This is the project that ties the whole library together. It reuses the building blocks from events/07-idempotent-inbox-outbox, scales toward staff/02-event-sourced-cqrs-saga, and runs on a Kafka cluster you already characterized in labs/01-kafka-throughput-and-exactly-once.
2. Goals / Non-goals¶
Goals - Model two bounded contexts (Order, Payment) as separate services with separate databases and justify the boundary in DDD terms. - Solve the dual-write problem with a transactional Outbox: the business row and the outbound event commit in the same local DB transaction; a relay publishes to Kafka after commit. - Make every consumer idempotent via an Inbox / dedup ledger so duplicate delivery produces a single effect. - Implement the order lifecycle as a choreographed saga with compensating actions: payment failure cancels the order and releases nothing it shouldn't. - Maintain a read model updated from events, with eventual consistency the caller can reason about (and an SLO on convergence lag). - Be observable end-to-end: a correlation_id (and W3C trace context) threads HTTP → Order → Kafka → Payment → Kafka → fulfilment; traces, RED metrics, and structured logs all join on it. - Survive broker outages and service restarts mid-saga with no lost orders, no double charges, and no stuck-forever sagas.
Non-goals - A real payment gateway. Use a simulated gateway with injectable latency/failure/timeout. The interesting problem is the distributed protocol around it, not Stripe's API. - Full event sourcing / CQRS as the baseline — that's a stretch goal (§13) and the subject of staff/02. - An orchestrated saga engine (Temporal/Camunda). Build the choreography by hand so you understand it; note where orchestration would change the design. - UI. The deliverable is the API, the events, the tests, and the findings note.
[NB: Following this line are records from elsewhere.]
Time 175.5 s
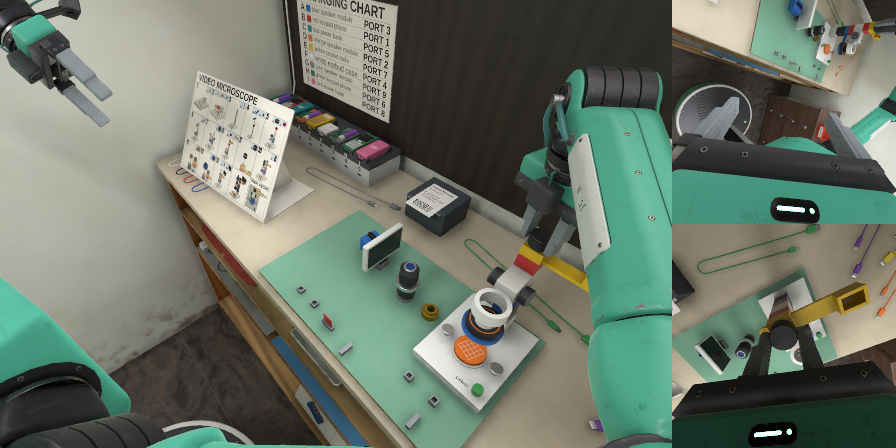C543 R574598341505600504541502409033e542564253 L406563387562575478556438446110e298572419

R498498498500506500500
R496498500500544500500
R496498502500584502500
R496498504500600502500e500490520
3. Functional requirements¶
- Order service (
cmd/order): POST /orders— accepts a place-order command, validates it, writes anordersrow (statusPENDING) and anOrderPlacedevent into theoutboxtable in one transaction, returns201with the order id and acorrelation_id. The HTTP call returns before payment is resolved.- Consumes
PaymentAuthorized→ moves orderPENDING → CONFIRMED, emitsOrderConfirmed. ConsumesPaymentFailed→ compensates: orderPENDING → CANCELLED, emitsOrderCancelled. GET /orders/{id}— reads from the read model (current status + a short event history), and reports the order's saga state.- Payment service (
cmd/payment): - Consumes
OrderPlaced→ calls the simulated gateway → writes apaymentsrow and aPaymentAuthorizedorPaymentFailedevent to its own outbox in one transaction. Idempotent onorder_id(anOrderPlacedredelivery must not produce a second charge). - Outbox relay (
cmd/relay, or an in-process worker per service): polls (or tails via logical replication — see §6) each service'soutbox, publishes to Kafka, marks rows published. Must keep relay lag bounded under write load. - Inbox / dedup: every consumer records processed message ids in an
inboxtable inside the same transaction as its effect, so reprocessing is a no-op. - Read model (
cmd/projectoror in-service): anorder_readprojection updated from the order event stream, servingGET /orders/{id}cheaply. - Fault injection (
cmd/chaosor flags): kill a service mid-saga, pause the broker, force the gateway to fail/timeout, and inject duplicate deliveries.
4. Load & data profile¶
- Throughput: sustain ≥ 2,000 orders/s placed for ≥ 20 minutes (target; find and report your machine's real ceiling as in
labs/01). Each order fans out to ≥ 4 events across the saga, so the bus carries ≥ 8,000 events/s. - Volume: drive ≥ 5M orders total across runs so the outbox, inbox, and read-model tables reach realistic size (tens of millions of event rows) and you see index/bloat/vacuum behavior, not toy-table behavior.
- Key distribution:
customer_idis Zipfian (s≈1.1) over 1M customers so some customers (and thus some partitions, if keyed by customer) are hot. - Generator:
cmd/gen(or load harness) is deterministic given a seed; open-model traffic (fixed place rate, not closed-loop) so you can watch saga backlog and relay lag build. - Failure mix: a configurable fraction of payments fail (e.g. 5%) and a fraction time out (e.g. 1%) so compensations and retries run continuously, not just in a contrived test.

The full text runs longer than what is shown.